I am writing a library of Pandas routines that needs to be able to deal with dates in data frames that are potentially of different types. Specifically, I get different combinations of types datetime.date
and pandas._libs.tslib.Timestamp
quite a bit. This is reported (and confirmed by my testing) to be related to frames having had a multi-index set and then reset. (See my earlier question What changes type of date in this pandas code?, which addresses the issue of the type being changed when going back and forth from multi-index.)
Here's a short (but contrived) example:
import pandas as pd
df = pd.DataFrame(
data={
'date' : ['2019-01-01', '2019-01-02', '2019-01-03'],
'value' : [1, 2, 3],
'other' : [11, 12, 13]
}
)
df.date = pd.to_datetime(df.date).dt.date
print df.head()
date other value
0 2019-01-01 11 1
1 2019-01-02 12 2
2 2019-01-03 13 3
df_reindex = df.set_index(['date','other']).reset_index()
date other value
0 2019-01-01 11 1
1 2019-01-02 12 2
2 2019-01-03 13 3
print pd.merge(df, df_reindex, on='date')
Empty DataFrame
Columns: [date, other_x, value_x, other_y, value_y]
Index: []
print pd.merge(df, df, on='date')
date other_x value_x other_y value_y
0 2019-01-01 11 1 11 1
1 2019-01-02 12 2 12 2
2 2019-01-03 13 3 13 3
print pd.merge(df_reindex, df_reindex, on='date')
date other_x value_x other_y value_y
0 2019-01-01 11 1 11 1
1 2019-01-02 12 2 12 2
2 2019-01-03 13 3 13 3
print type(df.date[0])
<type 'datetime.date'>
print type(df_reindex.date[0])
<class 'pandas._libs.tslib.Timestamp'>
Here both df
and df_reindex
have essentially the same data content, but, because of the type having been changed inside of Pandas at the point of the set_index
, the merge between them is empty while the "self-merge" between either of the two with itself gives the expected (albeit, in the contrived case here, redundant and trivial) result.
Real cases, of course, reach this point without having set and reset the index capriciously like this - The real data passes through multiple bits of code performing different operations with different indexing requirements at different stages, and the merge is between frames that have some non-overlapping columns.
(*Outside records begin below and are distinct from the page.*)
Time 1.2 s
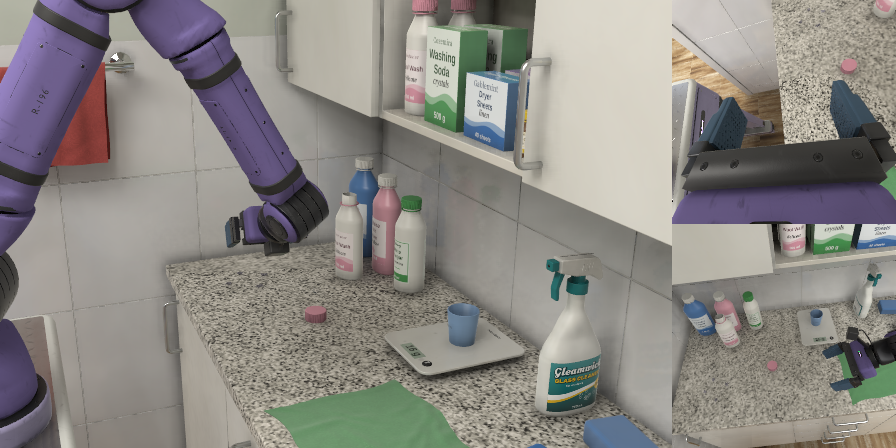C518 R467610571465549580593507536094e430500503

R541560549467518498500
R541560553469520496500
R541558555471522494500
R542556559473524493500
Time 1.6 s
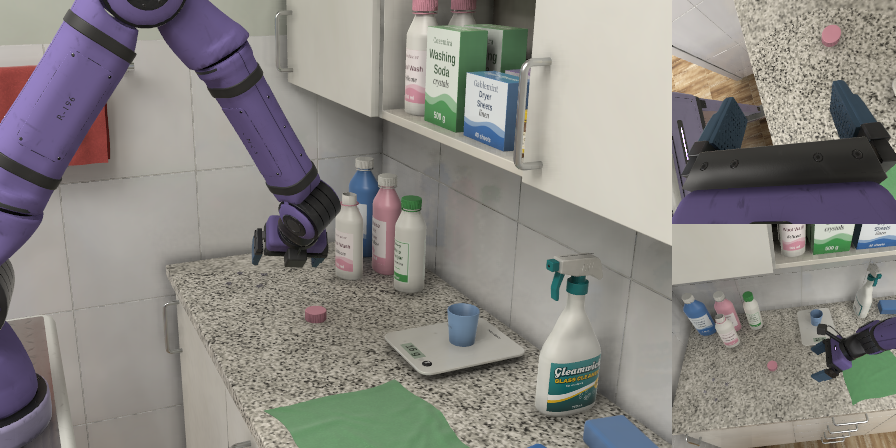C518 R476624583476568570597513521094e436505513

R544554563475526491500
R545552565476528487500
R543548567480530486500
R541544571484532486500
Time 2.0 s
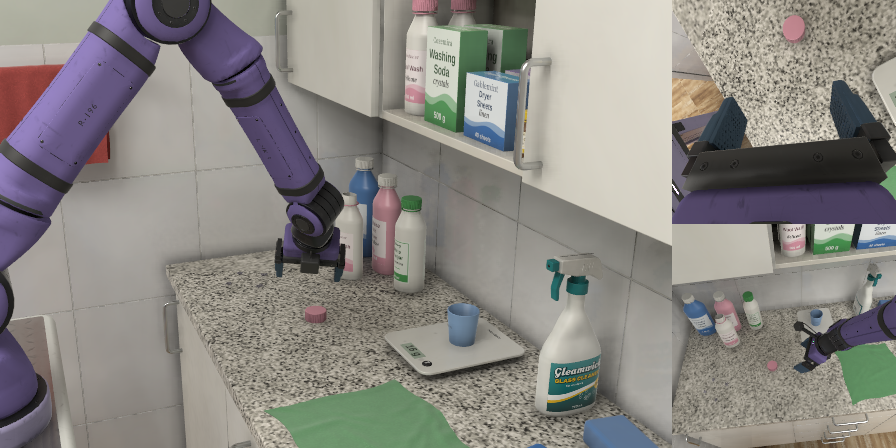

There's a comment on my other question about using NumPy datetimes instead, but that seems futile, as the conversion apparently results in one of the two problematic data types, i.e. the underlying Pandas class:
df_numpy = df.copy()
df_numpy.date = df.date.apply(np.datetime64)
print type(df.date[0])
<type 'datetime.date'>
print type(df_numpy.date[0])
<class 'pandas._libs.tslib.Timestamp'>
(Not to mention that I'm working within an existing framework so it may not be possible to force all frames to have NumPy types instead of Pandas types at this point.)
What I need to do is be able to merge tables inside the library code, whether or not they have been so manipulated by the caller outside of my control. The data frames that I get as inputs cannot be changed. I could copy them and implement a direct conversion on the copies (as here pandas merge on date column issue) but the frames are sometimes large and I don't want to copy them unless there's no other option.
Is there a way to get the merge to recognize these as equivalent? If not, is there a best-practice choice of date format that avoids the conversion issue exposed here?